La remise en perspective des chiffres est aussi très importante. La centaine de cas relevés aux Etats-Unis est à remettre dans le contexte de 12,8 millions d’injections du vaccin Janssen dans ce pays. En Europe, l’EMA a enregistré 156 cas pour 40 millions d’injections du vaccin d’AstraZeneca. Soit des occurrences particulièrement rares, et aucun lien n'est d'ailleurs officiellement encore établi. Dans le dernier bulletin épidémiologique de l’ANSM, qui arrête l’analyse des données au 24 juin, plus de 6,5 millions d’injections du vaccin AstraZeneca avaient été enregistrées en France, et plus de 527 000 injections pour le vaccin Janssen. Pour le moment, aucun cas de syndrome de Guillain-Barré n’y a été publiquement rapporté après administration du vaccin Janssen. Ce syndrome fait toutefois bien partie de la liste des signaux potentiels et des événements que surveille l’ANSM, comme d’autres pathologies, pour ce vaccin Janssen afin de suivre les éventuels effets secondaires. Comme c'est le pour le vaccin AstraZeneca, mais également pour le vaccin Pfizer/BioNTech…

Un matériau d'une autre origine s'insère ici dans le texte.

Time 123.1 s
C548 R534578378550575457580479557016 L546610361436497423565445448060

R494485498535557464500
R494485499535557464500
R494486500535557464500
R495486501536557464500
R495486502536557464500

Des cas avec Pfizer/BioNTech

Car au 27 mai, l’ANSM pointait dans un autre rapport que 12 cas cumulés de syndromes de Guillain-Barré et d’autres polyradiculonévrites avaient été enregistrés depuis le début de la campagne vaccinale en France chez des personnes vaccinées avec ce vaccin Pfizer/BioNTech, sur près de 40 millions d’injections. Les derniers bulletins épidémiologiques ne sont pas revenus sur ce sujet, et l’ANSM ne nous a pas répondu sur l’état des lieux actuel. En réalité, ce syndrome est sous surveillance dans de nombreux vaccins.

Selon l’Organisation mondiale de la Santé (OMS), ce syndrome rare où le système immunitaire du patient attaque le système nerveux est souvent lié à une infection, de type bactérienne ou virale, mais peut aussi survenir après une intervention chirurgicale ou une vaccination. Des cas ont été répertoriés en particulier avec un vaccin contre la grippe en 1976. Très rare, ce syndrome qui touche plus fréquemment les hommes adultes peut s’avérer très handicapant et même mortel. Des picotements dans les jambes peuvent se propager dans les bras et le visage et mener à une paralysie, jusqu’à entraîner des difficultés pour la respiration, la parole et la déglutition, et dans de rares cas provoquer le décès. La majorité des malades s’en sortent toutefois, même si certains peuvent souffrir de séquelles de type neurologique.